The late Ulster playwright, Stewart Parker, wrote a television play 30 years ago that took its title from a bus driver's mishearing of a song lyric. Instead of singing I'm A Dreamer, Aren't We All, the driver sang 'I'm A Dreamer, Montreal'. Mishearing song lyrics is one of the commonest miscommunications - perhaps due to an inattentive ear or a singer stretching vowels to hit the notes, or maybe the words just sound awfully like something else.
Bonnie Tyler sang It's A Heartache but some heard 'It's A Hard Egg'. Right Said Fred sang I'm Too Sexy For My Shirt, but it sounded like 'It's Two-Sixty For My Shirt'.
And Andrew Lloyd Webber (below) cannot have been amused to hear someone crooning 'Don't Cry For Me, I'm The Cleaner' any more than Cole Porter would be at hearing someone singing 'I've Got You Under My Sink'.
Some mishearings can have more serious implications. During World War One a dodgy radio signal pleading 'Send reinforcements. We're going to advance' got translated into 'Send three-and-fourpence, we're going to a dance'.
A famous Second World War radio signal was translated as 'Keep off the virgins, they're mine'. It should have read 'Keep off the verges, they're mined'.
At a book signing session, the author Monica Dickens happily signed a book to 'Emma Chisit' before realising that the lady was inquiring about the price.
As one who has reached the age where I suspect that people around me have started to mumble, I can understand why a lady called JA Wines has produced an entire book called Mondegreens (published by Michael O'Mara) dedicated to mishearings. A surreal world where an Iranian hostage crisis becomes an Ostrich crisis and juxtaposition becomes the jockstrap position. It is a very funny book indeed and studded with entertaining anecdotes.

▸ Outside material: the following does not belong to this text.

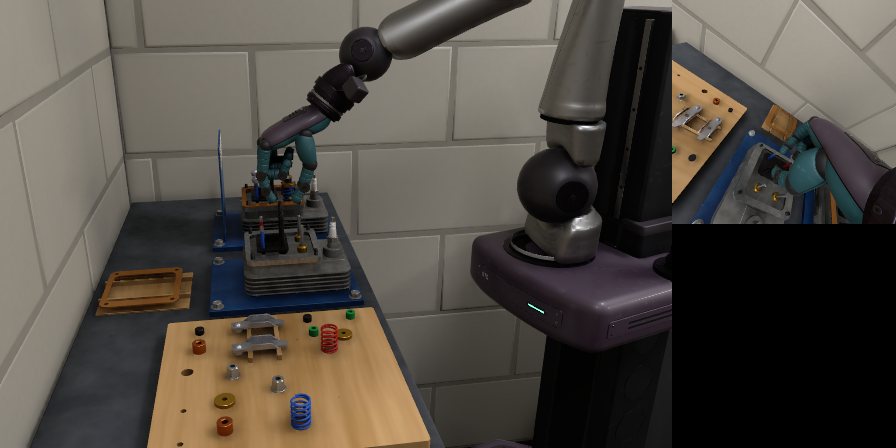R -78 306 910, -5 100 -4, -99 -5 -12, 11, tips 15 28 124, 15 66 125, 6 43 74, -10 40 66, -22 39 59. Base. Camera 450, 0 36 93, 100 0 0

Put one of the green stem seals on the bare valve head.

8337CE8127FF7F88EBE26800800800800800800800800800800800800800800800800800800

The famous Norwegian explorer, Thor Heyerdahl, was once interviewed at the BBC and afterwards a taxi was called to take him home. Spotting a taxi idling close by he walked over and asked if the driver was there to collect him. "Not me, mate," said the cabbie, "I'm here to collect four Airedales."
THE TELEPHONE FROM HELL
Just when you thought the surveillance society couldn't get any worse, it just has. A new mobile telephone that tells you exactly where whoever you are calling actually is, has come on the market. They have managed to mate the mobile phone with a satellite navigation device to create the telephone from hell.
No more telling her "I'm working late" when her little satellite map will pinpoint you in a pub or poker game.
If Hillary Clinton ever wonders where Bill has wandered off to, she'll be able to ring him up and know to within a few yards. The quicker we get a Bill of Rights to stop this kind of intrusion, the better. As Ogden Nash observed, progress may have been alright once but it has gone on too long.
THE TREACHEROUS SEASON
Spring is a dangerous season for domestic man. At this time of year he often observes a startling transformation in the woman of the house. An apparently normal woman can suddenly, without provocation, turn into Throwout- woman — a frenzied creature who decides the home would be tidier if she threw everything out that isn't nailed down.
A neighbour had three brand new summer shirts he'd bought in an end of season sale stuffed into a plastic bag and given to War on Want. When he protested his wife retorted that he never wore them anyway. "It isn't summer yet," he said, but that sort of thing cuts no ice with a woman in throw-out mode.
The lady next door was about to throw out her husband's library books until he rescued them in the nick of time. I, myself, have had to practically place my body in front of our book case to stop Daph throwing out volumes that look untidy and lack the neat uniformity she feels bookshelves should have.
To her, books that have been read are like empty milk cartons that have no useful function. Daph cannot grasp that many of those books are home to people I love. Fictional people, perhaps, but people who have given me great pleasure down the years. Their homes may be a little tatty now but you don't evict people you care about just to make the place tidier. And a tidy bookshelf is the mark of a sick mind. I'm sure I've read that somewhere. Probably in one of the books she wants to throw out.
At this time of year you will see many a sad man at the local dump with mementoes of his existence piled into a box, almost in tears as he ditches favourite books, cardigans, cricket bats or hurly sticks. But in life one man's souvenirs are another woman's pile of rubbish. It is the time of year when an excitable woman gives ultimatums like "Either that rubbish goes or I do." It wouldn't do to let her know how often that turns out to be a very close call.
T-SHIRT SLOGAN FOR SENIORS
Been There. Done That. Can't Remember.